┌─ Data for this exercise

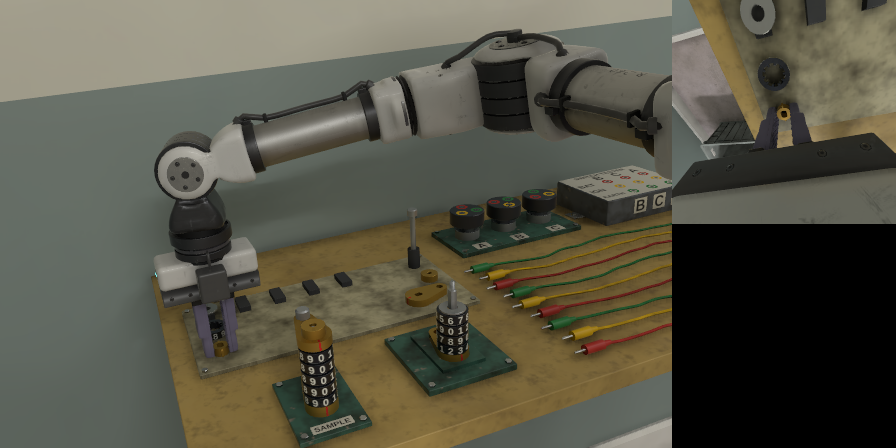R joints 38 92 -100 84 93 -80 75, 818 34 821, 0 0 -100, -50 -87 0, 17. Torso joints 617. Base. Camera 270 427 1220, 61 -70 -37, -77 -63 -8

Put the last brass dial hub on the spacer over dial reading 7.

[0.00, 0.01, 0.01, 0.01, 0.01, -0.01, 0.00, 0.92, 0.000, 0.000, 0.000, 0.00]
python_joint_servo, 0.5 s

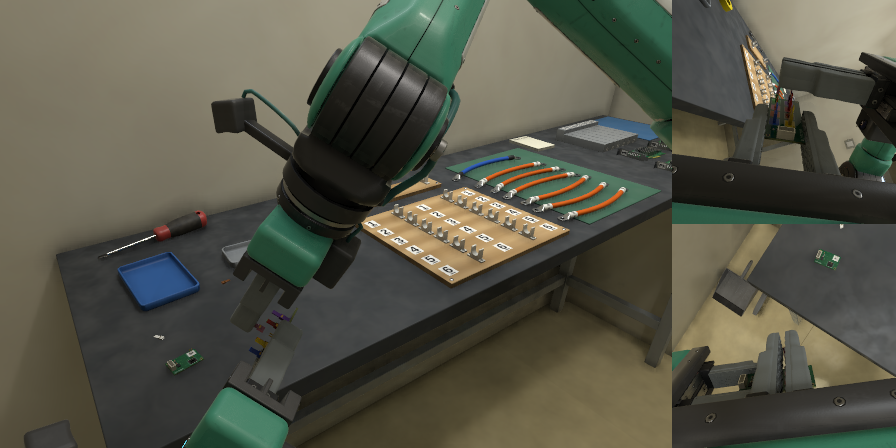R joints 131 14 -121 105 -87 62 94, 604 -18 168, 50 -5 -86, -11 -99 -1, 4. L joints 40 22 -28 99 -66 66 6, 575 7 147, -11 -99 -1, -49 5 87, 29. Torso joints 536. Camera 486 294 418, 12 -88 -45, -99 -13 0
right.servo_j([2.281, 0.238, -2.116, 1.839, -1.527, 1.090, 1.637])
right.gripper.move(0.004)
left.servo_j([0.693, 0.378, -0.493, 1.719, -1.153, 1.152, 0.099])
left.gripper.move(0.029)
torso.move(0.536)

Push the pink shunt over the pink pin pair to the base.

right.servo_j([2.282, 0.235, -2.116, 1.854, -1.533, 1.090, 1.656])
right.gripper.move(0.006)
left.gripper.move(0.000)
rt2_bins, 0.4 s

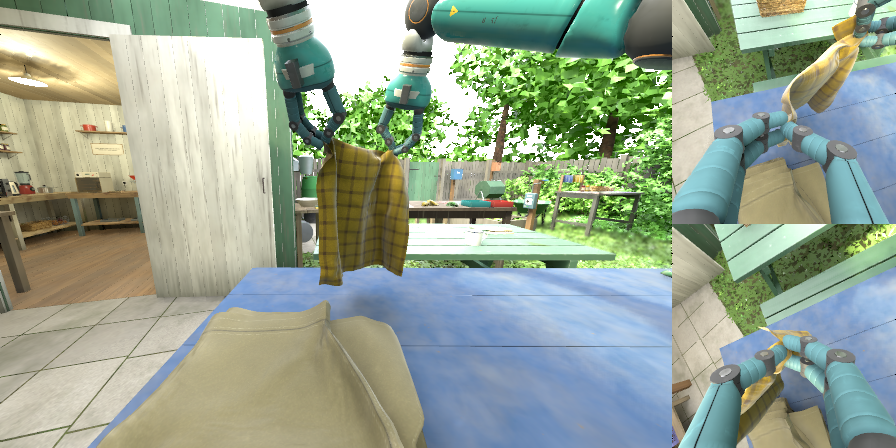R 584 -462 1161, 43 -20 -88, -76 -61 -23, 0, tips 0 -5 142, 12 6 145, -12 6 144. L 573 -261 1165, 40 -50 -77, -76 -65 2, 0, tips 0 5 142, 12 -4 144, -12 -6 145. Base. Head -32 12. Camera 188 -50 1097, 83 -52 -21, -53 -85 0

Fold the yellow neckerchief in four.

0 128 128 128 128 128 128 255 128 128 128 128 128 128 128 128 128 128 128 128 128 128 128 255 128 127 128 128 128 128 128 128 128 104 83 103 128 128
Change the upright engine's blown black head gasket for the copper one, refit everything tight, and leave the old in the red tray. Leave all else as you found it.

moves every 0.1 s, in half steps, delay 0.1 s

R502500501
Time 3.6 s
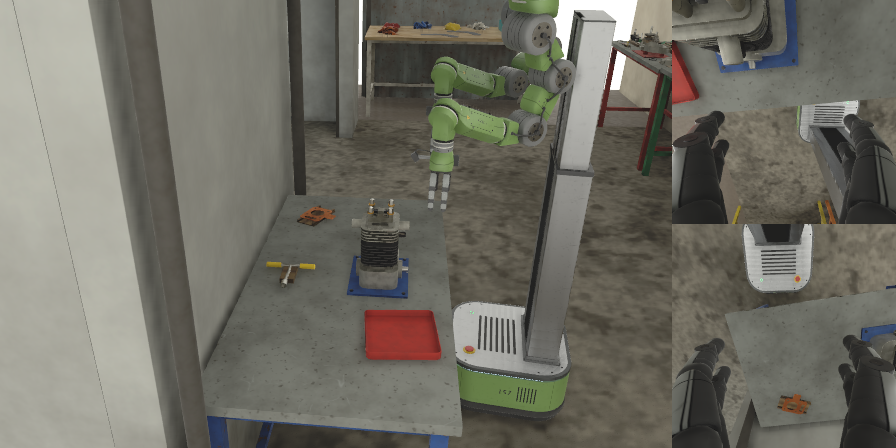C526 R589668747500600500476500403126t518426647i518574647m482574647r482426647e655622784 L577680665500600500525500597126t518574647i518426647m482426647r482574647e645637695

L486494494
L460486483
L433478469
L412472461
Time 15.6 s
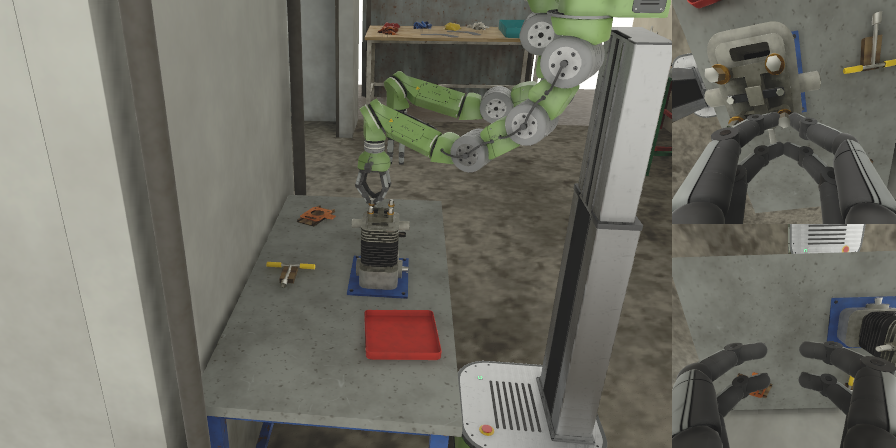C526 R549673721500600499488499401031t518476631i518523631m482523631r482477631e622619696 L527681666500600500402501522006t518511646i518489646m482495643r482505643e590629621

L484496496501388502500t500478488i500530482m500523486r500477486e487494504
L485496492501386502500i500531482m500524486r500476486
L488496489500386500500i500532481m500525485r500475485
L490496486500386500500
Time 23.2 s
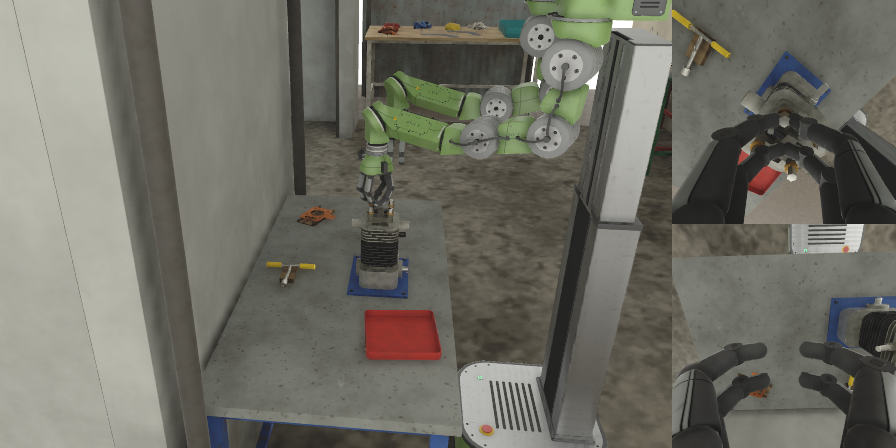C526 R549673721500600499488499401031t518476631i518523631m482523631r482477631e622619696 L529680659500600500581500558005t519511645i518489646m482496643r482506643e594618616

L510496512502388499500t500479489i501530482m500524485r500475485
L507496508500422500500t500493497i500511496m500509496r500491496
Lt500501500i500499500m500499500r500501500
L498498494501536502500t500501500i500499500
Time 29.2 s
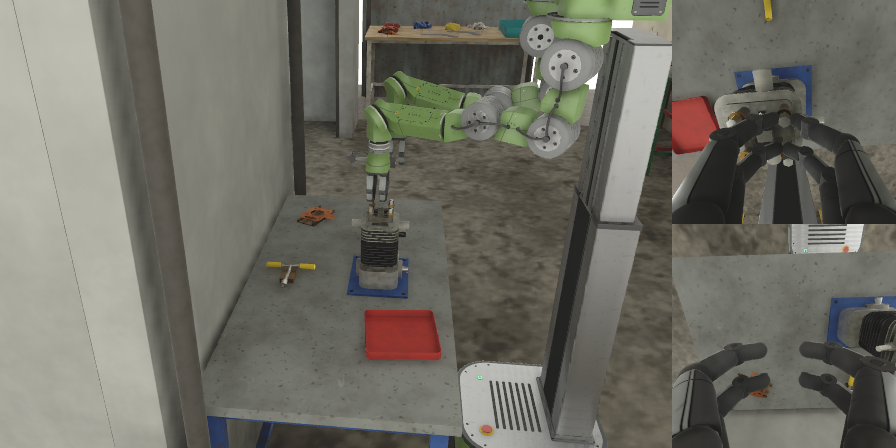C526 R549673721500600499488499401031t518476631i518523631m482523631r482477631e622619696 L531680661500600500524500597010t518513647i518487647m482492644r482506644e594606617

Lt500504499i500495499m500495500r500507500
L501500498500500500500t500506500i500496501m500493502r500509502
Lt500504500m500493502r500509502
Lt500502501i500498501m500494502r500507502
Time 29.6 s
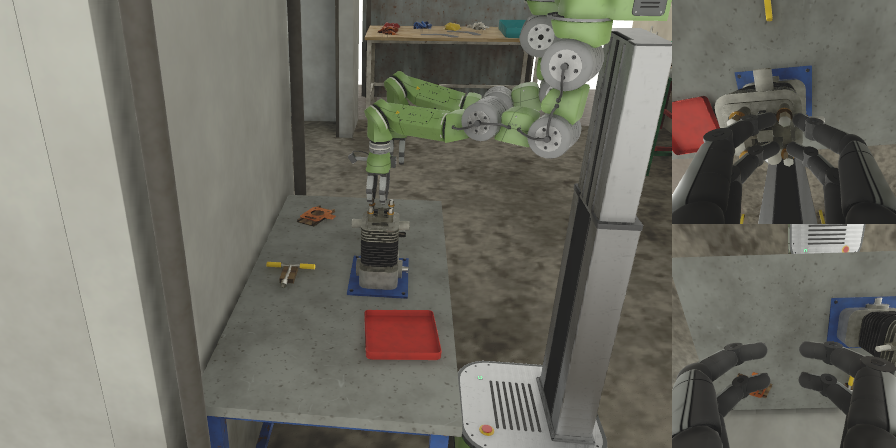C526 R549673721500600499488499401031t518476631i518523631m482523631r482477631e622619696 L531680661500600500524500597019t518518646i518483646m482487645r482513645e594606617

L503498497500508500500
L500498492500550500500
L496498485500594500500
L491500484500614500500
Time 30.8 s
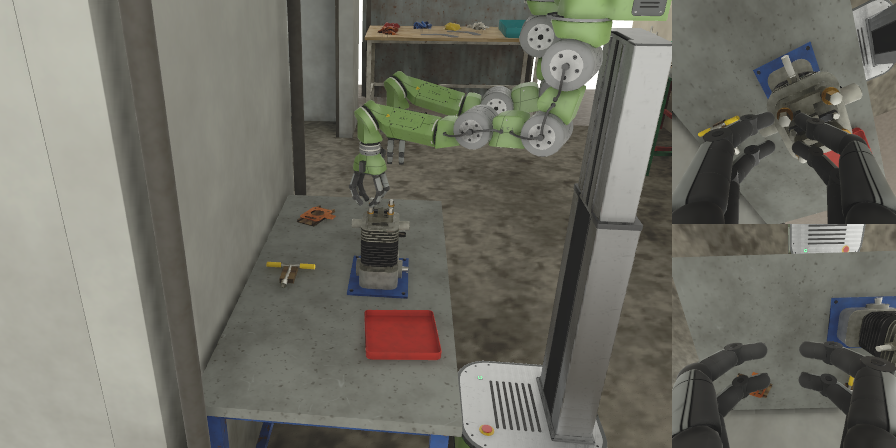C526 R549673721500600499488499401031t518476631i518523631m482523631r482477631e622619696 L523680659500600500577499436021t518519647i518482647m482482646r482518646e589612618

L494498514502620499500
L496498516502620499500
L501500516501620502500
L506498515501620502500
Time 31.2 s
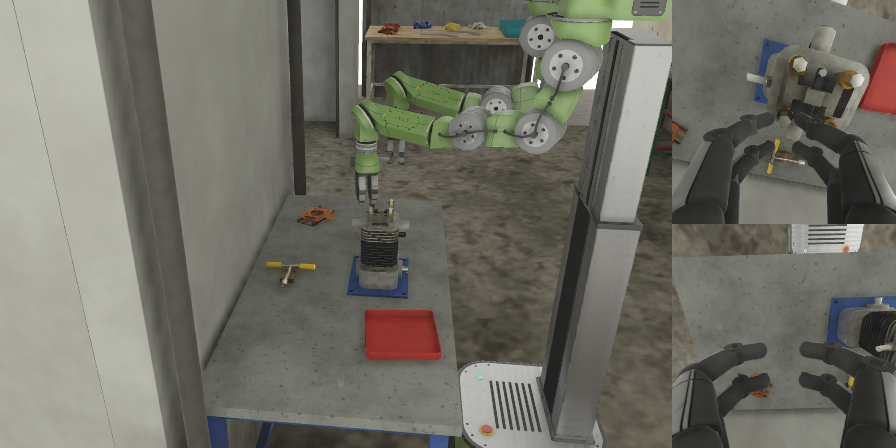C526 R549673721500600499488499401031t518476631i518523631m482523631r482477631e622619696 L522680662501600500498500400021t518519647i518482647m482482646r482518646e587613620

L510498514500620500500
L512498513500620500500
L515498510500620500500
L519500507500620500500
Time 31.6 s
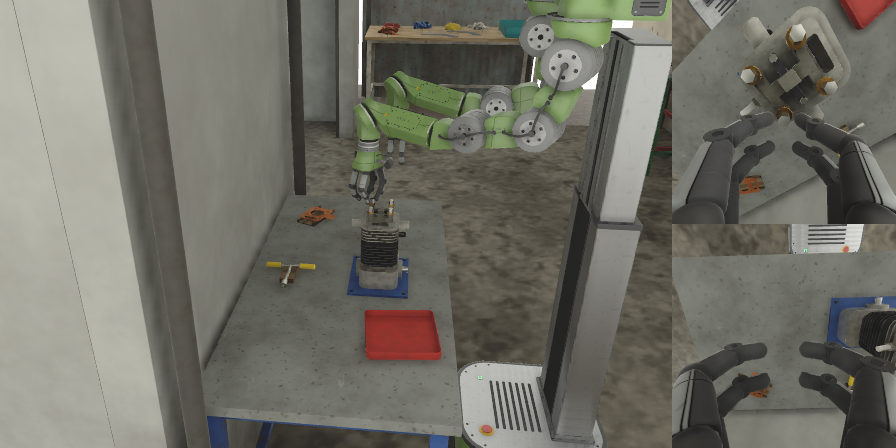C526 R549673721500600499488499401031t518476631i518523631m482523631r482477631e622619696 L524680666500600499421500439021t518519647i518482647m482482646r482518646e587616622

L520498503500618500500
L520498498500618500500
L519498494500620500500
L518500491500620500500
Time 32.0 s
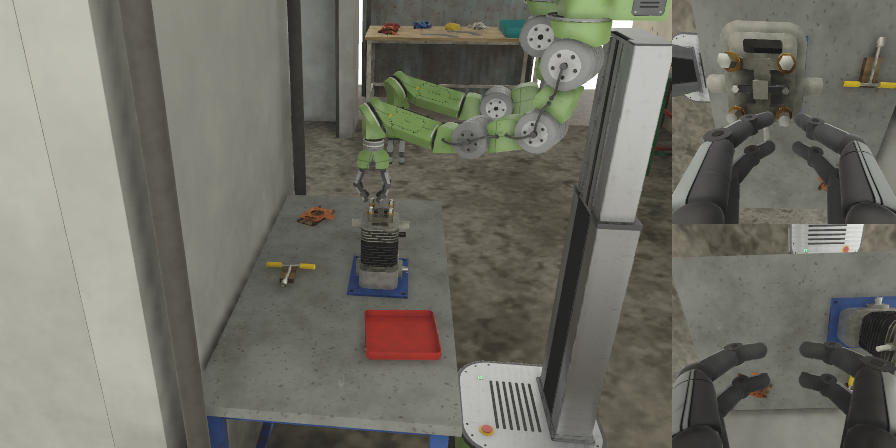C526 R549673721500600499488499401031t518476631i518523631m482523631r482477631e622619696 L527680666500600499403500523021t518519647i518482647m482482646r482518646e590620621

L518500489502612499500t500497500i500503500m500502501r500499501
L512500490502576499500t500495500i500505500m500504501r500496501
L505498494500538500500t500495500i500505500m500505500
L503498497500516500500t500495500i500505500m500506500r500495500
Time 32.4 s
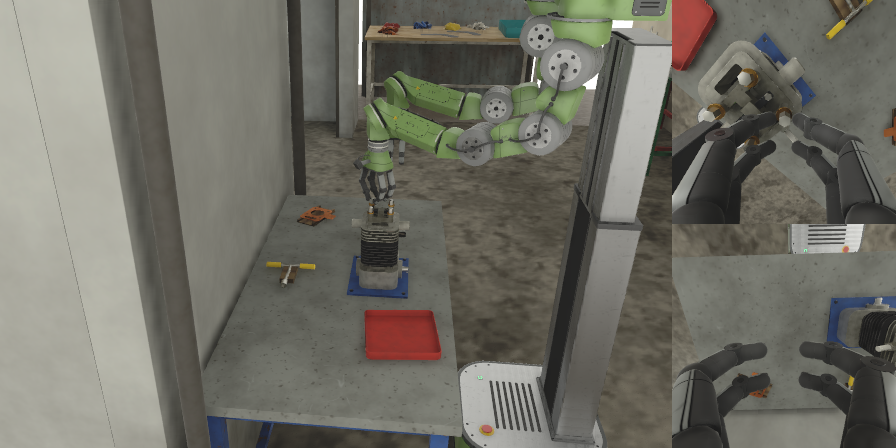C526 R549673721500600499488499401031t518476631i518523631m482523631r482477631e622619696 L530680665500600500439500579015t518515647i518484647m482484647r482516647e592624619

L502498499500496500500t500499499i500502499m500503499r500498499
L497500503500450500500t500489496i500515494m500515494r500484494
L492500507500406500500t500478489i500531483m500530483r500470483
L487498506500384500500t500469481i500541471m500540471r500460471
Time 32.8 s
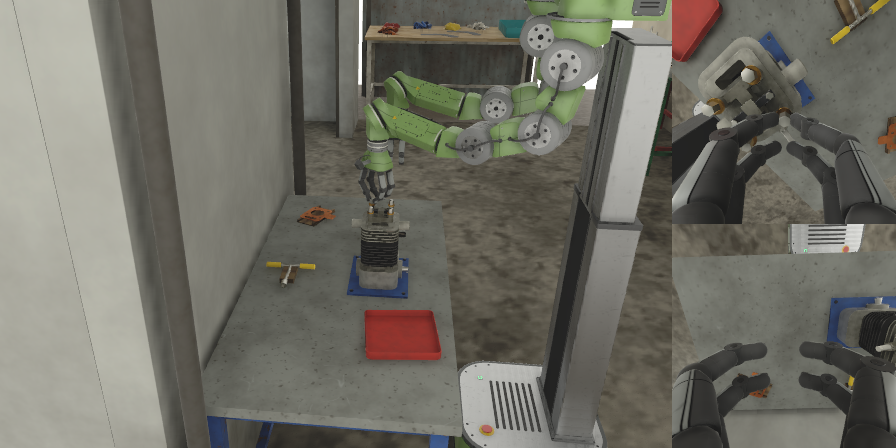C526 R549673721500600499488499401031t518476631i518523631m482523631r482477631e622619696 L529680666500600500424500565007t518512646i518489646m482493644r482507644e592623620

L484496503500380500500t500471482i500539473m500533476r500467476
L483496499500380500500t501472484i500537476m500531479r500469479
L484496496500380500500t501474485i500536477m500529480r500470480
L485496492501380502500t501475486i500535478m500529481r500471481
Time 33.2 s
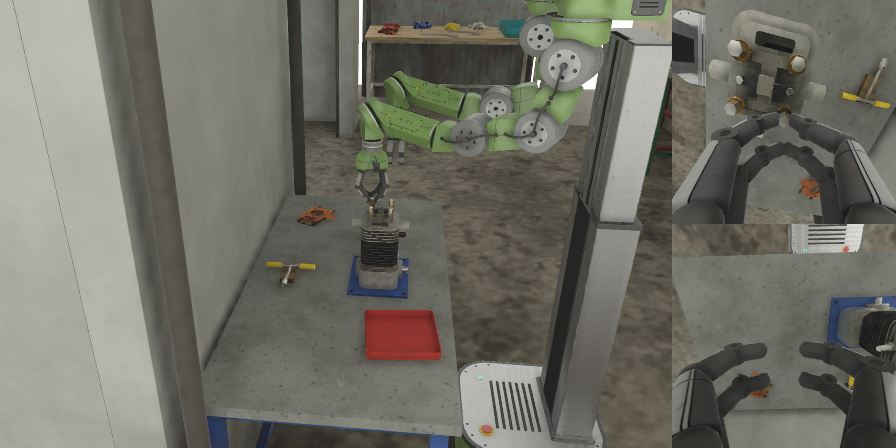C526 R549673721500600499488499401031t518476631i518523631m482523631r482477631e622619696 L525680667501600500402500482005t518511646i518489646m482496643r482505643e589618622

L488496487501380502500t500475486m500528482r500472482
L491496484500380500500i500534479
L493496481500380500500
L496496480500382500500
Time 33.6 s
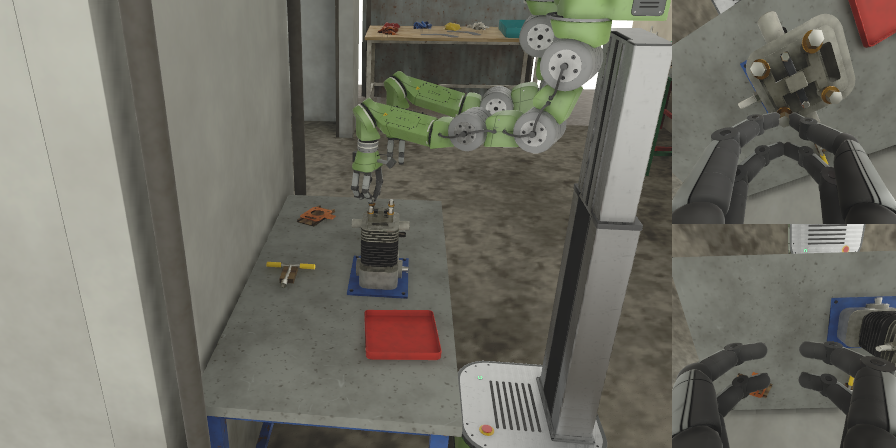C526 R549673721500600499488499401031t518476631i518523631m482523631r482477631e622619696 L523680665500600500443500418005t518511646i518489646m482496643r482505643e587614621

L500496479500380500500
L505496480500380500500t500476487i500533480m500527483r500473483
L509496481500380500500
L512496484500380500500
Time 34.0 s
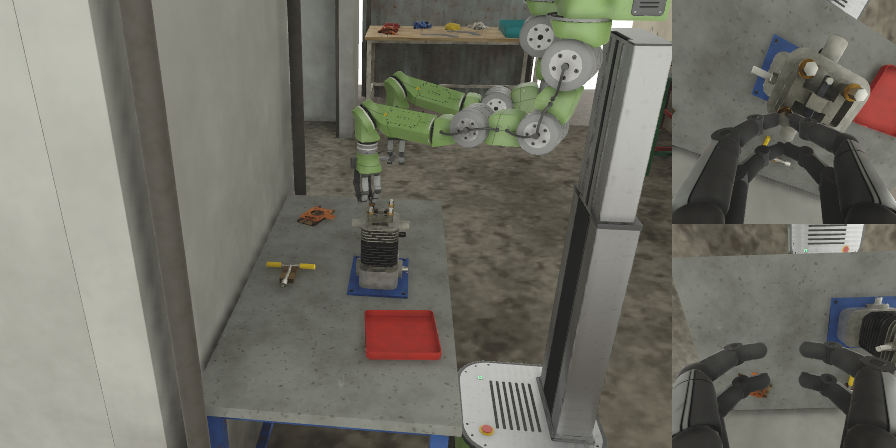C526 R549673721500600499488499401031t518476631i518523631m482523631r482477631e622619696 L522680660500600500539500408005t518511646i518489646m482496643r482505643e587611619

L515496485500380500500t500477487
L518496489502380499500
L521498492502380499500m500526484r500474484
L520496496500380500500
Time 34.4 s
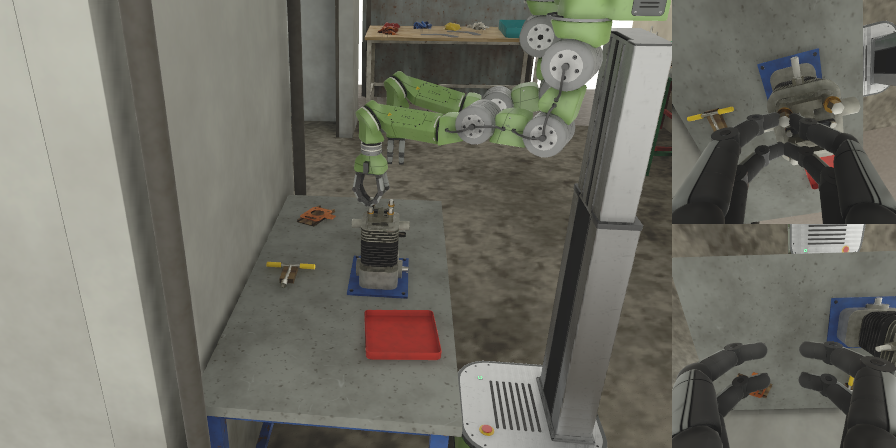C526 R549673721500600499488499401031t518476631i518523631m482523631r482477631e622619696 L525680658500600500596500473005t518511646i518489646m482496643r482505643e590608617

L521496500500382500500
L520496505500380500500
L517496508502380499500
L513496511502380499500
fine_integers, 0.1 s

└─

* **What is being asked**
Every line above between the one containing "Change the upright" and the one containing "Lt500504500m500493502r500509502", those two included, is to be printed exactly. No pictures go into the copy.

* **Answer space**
Change the upright engine's blown black head gasket for the copper one, refit everything tight, and leave the old in the red tray. Leave all else as you found it.

moves every 0.1 s, in half steps, delay 0.1 s

R502500501
Time 3.6 s
C526 R589668747500600500476500403126t518426647i518574647m482574647r482426647e655622784 L577680665500600500525500597126t518574647i518426647m482426647r482574647e645637695

L486494494
L460486483
L433478469
L412472461
Time 15.6 s
C526 R549673721500600499488499401031t518476631i518523631m482523631r482477631e622619696 L527681666500600500402501522006t518511646i518489646m482495643r482505643e590629621

L484496496501388502500t500478488i500530482m500523486r500477486e487494504
L485496492501386502500i500531482m500524486r500476486
L488496489500386500500i500532481m500525485r500475485
L490496486500386500500
Time 23.2 s
C526 R549673721500600499488499401031t518476631i518523631m482523631r482477631e622619696 L529680659500600500581500558005t519511645i518489646m482496643r482506643e594618616

L510496512502388499500t500479489i501530482m500524485r500475485
L507496508500422500500t500493497i500511496m500509496r500491496
Lt500501500i500499500m500499500r500501500
L498498494501536502500t500501500i500499500
Time 29.2 s
C526 R549673721500600499488499401031t518476631i518523631m482523631r482477631e622619696 L531680661500600500524500597010t518513647i518487647m482492644r482506644e594606617

Lt500504499i500495499m500495500r500507500
L501500498500500500500t500506500i500496501m500493502r500509502
Lt500504500m500493502r500509502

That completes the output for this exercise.